The way I'm seeing it, the LSB is intended so that someone can put boxed software in a store and guarantee that it will install and run on the user's LSB-conforming machine. The user should not have to find, install, or otherwise upgrade anything on their machine; just put in the application CD and run the install command. It should install cleanly and not conflict with or break anything else on the system. Having a small set of libraries included in the LSB means that many types of applications are indeed going to end up having to bundle tons of libraries with their packages; but of course it also means that those application will at least be running against the expected versions of the libraries for support purposes. Adding a large set of libraries to the LSB makes the LSB a lot more complex, and makes the LSB a bad fit for some types of machines. This is after all the "base" standard, so it should probably apply pretty broadly.

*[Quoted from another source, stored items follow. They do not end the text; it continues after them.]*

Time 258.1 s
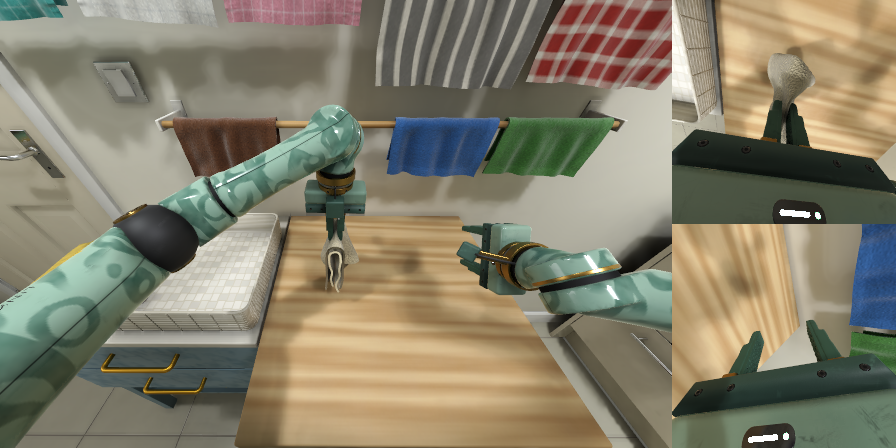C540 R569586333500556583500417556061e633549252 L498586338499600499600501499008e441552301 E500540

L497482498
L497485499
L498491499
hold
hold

So I cannot see any distribution going for this nonsensical requirement in the packages they distribute.

Considering the fee schedule required for LSB certification I don't really expect the non-commercial distributions to do the certification at all, and even the commercial distributions might not do it for individual packages. It really seems geared towards independent commercial boxed applications.

Aside: while I'm not exactly enthralled with their choice of RPM, I'm glad to see that they've documented the exact RPM and CPIO formats that LSB expects packages to use. Most of my bad feelings about RPM probably stem from the time when I had just gotten it ported to another OS, only to have RedHat change the format in an incompatible way and distribute the source for the new version in the new format.

Developing LSB-certified applications (IBM developerWorks)

Posted Nov 7, 2002 16:15 UTC (Thu) by airwin (guest, #6920) [Link]

No, I don't agree. I think the whole problem here is this aspect of the LSB is being pushed from the large company perspective rather than from a software packager's perspective. My view is the LSB is not doing its job if large packages such as KDE or GNOME (or small packages for that matter) still require individual binaries for each distribution. It is indeed a tough problem with many Linux libraries being used by such large packages, but nevertheless I think it can be solved using the soname mechanism and requesting that LSB-compliant distributions distribute up to two major versions of libraries. As it stands the LSB is absolutely useless for solving library compatibility problems for most Linux packagers for the reasons I indicated.